Le 5e rapport international montre que s’attaquer aux déterminants sociaux des inégalités en matière de santé pendant l’enfance et l’adolescence peut aider les jeunes à optimaliser leur état de santé et de bien-être, et empêcher que ces inégalités ne se prolongent à l’âge adulte, avec toutes les conséquences négatives pour les individus eux-mêmes et pour la société.
«La santé et l’équité en santé ont une place importante dans le développement de tous les pays», explique Zsuzsanna Jakab, directrice régionale de l’OMS pour l’Europe, dans l’introduction du rapport international. «C’est pourquoi la promotion de la santé de la population, les déterminants sociaux de santé et la diminution des inégalités de santé sont les objectifs de l’OMS en Europe d’ici 2020. L’enquête démontre qu’une mauvaise santé ne peut être simplement expliquée par des microbes et des gènes déficients. La santé dépend des circonstances dans lesquelles vivent les jeunes, du niveau de richesse de leur famille, de l’accès qu’ils ont aux soins de santé, de leur école et des occasions de loisirs, de leur maison, communauté, ville et village. La santé, c’est aussi le reflet de caractéristiques individuelles et culturelles telles que le statut social, le genre, l’âge, la nationalité, la valorisation et la discrimination. Bref, la santé de l’individu, comme de la population, est fortement influencée par les déterminants sociaux.»

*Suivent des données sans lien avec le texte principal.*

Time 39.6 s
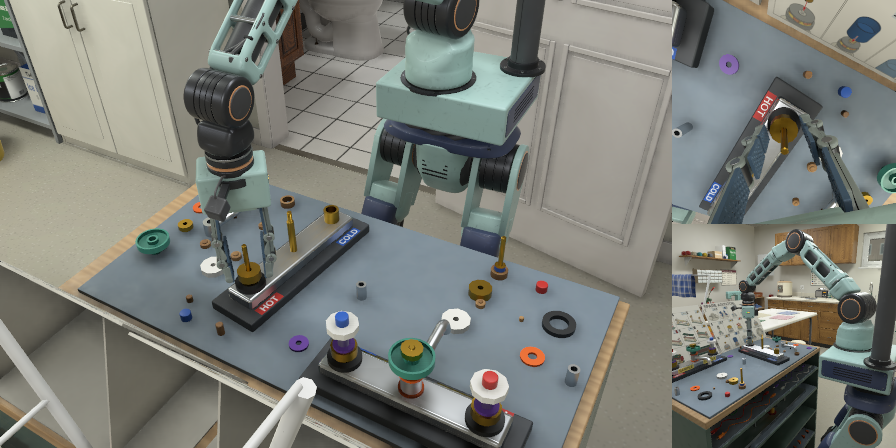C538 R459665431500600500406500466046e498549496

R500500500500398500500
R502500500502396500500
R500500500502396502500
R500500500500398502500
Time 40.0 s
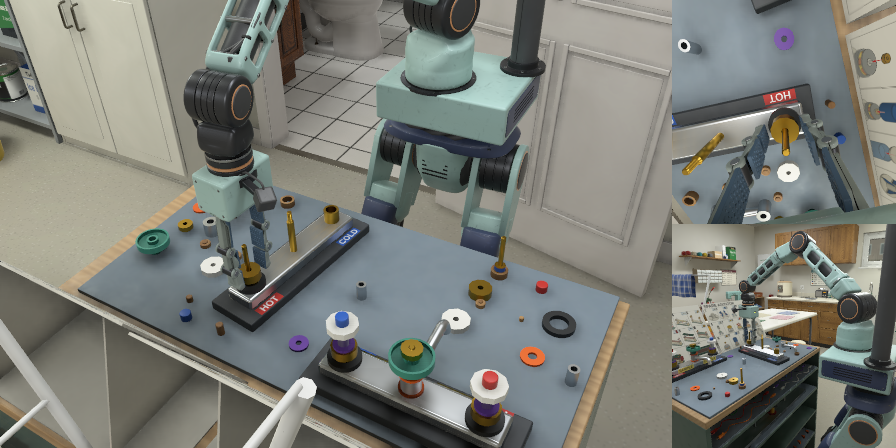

Selon Candace Currie, «ce rapport est unique au monde, car il brosse un tableau détaillé de la santé et du bien-être des jeunes, et il est essentiel pour la somme d’éléments probants qu’il propose sur lesquels peuvent se fonder des politiques. Face aux inégalités en matière de santé de l’enfant et de l’adolescent, des politiques et des mesures internationales et nationales sont nécessaires pour donner à tous les jeunes l’occasion d’optimaliser leur santé et leur bien-être actuels et futurs. Les programmes de promotion de la santé devraient tenir compte de l’âge, du sexe et des différences socio-économiques, et devraient viser à instaurer une situation équitable pour tous les jeunes.»
C’est pourquoi Zsuzsanna Jakab affirme qu’il est «primordial d’identifier et de créer les conditions dans lesquelles chaque population peut faire prospérer la santé, de s’assurer que la promotion de la santé et la réduction des inégalités de santé deviendra la responsabilité des gouvernements, et de mettre la santé au cœur du développement durable des populations à travers l’Europe».
Soutenir tous les ados, sans distinction
Selon Candace Currie, certains aspects révélés par l’enquête sont assez préoccupants : «Il s’agit des changements observés en termes de santé mentale et, en particulier, l’impact de l’aisance, sans oublier non plus les différences apparaissant entre les sexes. Nous devons nous demander pour quelle raison la société ne soutient pas autant les jeunes de familles moins nanties, ou tout simplement les filles. Nous devons nous demander ce qu’il faut faire pour créer des environnements favorables, permettant aux jeunes de grandir et de jouir d’une bonne santé. Il ne s’agit pas seulement d’en faire des adultes en bonne santé, mais aussi des adolescents comblés et bien portants, qui sont notamment heureux et performants à l’école, qui se font des amis et possèdent des compétences sociales. Ils ont besoin d’être encadrés à cette fin.»
Source: interview de Candace Currie ‘Santé de l’enfant et de l’adolescent. Faut-il se soucier des adolescents?’, sur http://www.euro.who.int/fr
(1) Les régions et pays suivants sont couverts par le rapport international de l’étude HBSC de 2009-2010: Allemagne, Angleterre (Royaume-Uni), Arménie, Autriche, Belgique francophone, Belgique néerlandophone, Canada, Croatie, Danemark, Écosse (Royaume-Uni), Espagne, Estonie, États-Unis d’Amérique, Ex-République yougoslave de Macédoine, Fédération de Russie, Finlande, France, Grèce, Groenland, Hongrie, Irlande, Islande, Italie, Lettonie, Lituanie, Luxembourg, Norvège, Pays de Galles (Royaume-Uni), Pays-Bas, Pologne, Portugal, République tchèque, Roumanie, Slovaquie, Slovénie, Suède, Suisse, Turquie et Ukraine.